DHA’dan Yusuf Çınar’ın haberiydi dün, Çorum İl Sağlık Müdürlüğü yetkilileri, kentte intihar olaylarının önüne geçmek, intihar vakalarını önlemede medyanın önemini hatırlatmak gibi amaçlarla basın mensuplarıyla bir araya gelmiş. Özellikle peş peşe intihar haberleri okuduğumuz şu dönemde gayet faydalı bir hizmet. En azından üzerine kafa yorulması bile iyi.

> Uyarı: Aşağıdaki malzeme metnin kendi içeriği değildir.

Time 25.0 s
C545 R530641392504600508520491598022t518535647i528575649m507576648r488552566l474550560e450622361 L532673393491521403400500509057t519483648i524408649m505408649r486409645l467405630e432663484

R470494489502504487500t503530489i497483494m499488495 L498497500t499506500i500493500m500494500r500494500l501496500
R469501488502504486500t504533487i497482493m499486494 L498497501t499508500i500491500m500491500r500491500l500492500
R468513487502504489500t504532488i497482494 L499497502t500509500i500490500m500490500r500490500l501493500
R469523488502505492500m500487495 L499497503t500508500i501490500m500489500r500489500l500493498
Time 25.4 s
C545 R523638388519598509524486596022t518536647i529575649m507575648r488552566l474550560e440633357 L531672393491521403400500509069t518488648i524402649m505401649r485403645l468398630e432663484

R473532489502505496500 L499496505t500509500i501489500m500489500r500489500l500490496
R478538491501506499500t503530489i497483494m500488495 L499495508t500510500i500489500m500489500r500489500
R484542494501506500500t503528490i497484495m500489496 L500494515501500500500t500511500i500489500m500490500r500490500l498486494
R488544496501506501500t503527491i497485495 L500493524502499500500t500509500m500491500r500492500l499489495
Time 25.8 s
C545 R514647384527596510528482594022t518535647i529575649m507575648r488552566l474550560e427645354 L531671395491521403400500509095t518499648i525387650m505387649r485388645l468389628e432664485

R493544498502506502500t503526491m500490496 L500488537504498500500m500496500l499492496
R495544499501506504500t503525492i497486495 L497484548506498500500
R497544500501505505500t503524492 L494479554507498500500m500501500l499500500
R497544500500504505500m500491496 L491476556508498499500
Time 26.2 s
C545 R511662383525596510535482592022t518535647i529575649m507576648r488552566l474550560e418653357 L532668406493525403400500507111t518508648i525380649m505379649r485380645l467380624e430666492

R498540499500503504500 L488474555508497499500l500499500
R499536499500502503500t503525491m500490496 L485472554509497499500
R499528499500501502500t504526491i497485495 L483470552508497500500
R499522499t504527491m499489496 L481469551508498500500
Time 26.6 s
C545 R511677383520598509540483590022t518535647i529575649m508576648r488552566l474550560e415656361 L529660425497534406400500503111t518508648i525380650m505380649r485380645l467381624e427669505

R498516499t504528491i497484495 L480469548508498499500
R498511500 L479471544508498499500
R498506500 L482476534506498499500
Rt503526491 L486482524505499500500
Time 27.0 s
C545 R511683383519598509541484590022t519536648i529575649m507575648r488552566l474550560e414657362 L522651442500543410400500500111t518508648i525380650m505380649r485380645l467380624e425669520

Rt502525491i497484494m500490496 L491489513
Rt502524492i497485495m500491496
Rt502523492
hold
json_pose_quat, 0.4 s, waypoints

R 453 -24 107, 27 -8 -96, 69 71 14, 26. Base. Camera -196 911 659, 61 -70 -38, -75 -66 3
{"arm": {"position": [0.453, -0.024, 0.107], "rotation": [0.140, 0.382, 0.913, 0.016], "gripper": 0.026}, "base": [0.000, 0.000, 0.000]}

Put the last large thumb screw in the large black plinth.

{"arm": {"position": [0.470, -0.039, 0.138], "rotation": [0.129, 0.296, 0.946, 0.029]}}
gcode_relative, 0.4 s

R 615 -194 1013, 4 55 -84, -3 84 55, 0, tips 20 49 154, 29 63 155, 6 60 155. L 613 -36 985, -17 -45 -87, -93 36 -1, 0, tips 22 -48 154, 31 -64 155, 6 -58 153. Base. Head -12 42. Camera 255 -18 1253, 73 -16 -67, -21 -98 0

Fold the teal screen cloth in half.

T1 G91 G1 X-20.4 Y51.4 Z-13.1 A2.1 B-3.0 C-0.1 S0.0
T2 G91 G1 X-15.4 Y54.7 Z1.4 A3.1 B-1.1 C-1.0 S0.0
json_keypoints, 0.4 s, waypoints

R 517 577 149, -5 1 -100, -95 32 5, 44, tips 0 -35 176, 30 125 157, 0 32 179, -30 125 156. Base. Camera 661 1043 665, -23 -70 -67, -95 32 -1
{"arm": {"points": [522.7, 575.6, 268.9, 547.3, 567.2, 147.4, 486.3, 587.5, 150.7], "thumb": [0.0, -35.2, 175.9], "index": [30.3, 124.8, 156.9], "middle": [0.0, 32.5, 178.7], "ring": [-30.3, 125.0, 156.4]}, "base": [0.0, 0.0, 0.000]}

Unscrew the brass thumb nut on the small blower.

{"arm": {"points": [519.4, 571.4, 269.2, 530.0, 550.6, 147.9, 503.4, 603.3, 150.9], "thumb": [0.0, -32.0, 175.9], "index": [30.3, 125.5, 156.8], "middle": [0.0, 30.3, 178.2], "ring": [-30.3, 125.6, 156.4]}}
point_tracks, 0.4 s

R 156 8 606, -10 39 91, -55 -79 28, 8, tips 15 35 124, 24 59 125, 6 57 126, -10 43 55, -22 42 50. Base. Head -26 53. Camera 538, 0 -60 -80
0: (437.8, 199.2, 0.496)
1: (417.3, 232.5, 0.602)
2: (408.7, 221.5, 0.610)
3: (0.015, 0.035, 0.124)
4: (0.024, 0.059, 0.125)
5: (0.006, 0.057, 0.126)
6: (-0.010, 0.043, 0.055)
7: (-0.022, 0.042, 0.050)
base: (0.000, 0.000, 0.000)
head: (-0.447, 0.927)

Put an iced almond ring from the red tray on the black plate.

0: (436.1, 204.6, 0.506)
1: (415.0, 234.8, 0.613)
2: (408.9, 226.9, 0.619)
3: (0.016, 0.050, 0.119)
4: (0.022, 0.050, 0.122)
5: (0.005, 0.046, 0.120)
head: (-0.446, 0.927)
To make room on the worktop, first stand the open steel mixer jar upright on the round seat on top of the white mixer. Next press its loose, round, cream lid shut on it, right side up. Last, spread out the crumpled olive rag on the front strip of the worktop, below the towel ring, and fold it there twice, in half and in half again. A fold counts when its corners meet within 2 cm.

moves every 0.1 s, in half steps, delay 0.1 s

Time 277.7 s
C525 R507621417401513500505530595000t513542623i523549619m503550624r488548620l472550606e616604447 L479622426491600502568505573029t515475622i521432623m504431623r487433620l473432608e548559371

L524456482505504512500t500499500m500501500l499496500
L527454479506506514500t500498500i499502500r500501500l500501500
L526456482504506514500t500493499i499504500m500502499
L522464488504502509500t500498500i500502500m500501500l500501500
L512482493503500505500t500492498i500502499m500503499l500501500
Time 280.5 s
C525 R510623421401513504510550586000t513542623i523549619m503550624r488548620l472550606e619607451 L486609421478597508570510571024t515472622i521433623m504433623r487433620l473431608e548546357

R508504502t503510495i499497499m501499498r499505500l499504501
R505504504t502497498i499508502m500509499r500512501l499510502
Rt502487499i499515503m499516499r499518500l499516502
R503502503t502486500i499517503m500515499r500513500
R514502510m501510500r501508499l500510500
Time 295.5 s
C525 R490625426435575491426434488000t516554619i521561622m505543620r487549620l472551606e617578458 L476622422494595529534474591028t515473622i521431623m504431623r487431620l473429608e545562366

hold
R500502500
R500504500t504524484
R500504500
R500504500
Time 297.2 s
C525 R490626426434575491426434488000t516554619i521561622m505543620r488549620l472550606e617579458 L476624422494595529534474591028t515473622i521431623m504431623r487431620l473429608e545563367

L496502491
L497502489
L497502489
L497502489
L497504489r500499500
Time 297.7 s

Burada devreye genelde “Niyet edeni kimse durduramaz efendim” peşin hükmü giriyor ama önlenebildiği vakalar olduğunu pekâlâ biliyoruz. Yeter ki bizler intiharı önleme girişimlerini kösteklemeyelim. Misal, bu amaçla kurulmuş telefon hatlarını kendi eğlence aracımız olarak kullanıp meşgul etmeyelim.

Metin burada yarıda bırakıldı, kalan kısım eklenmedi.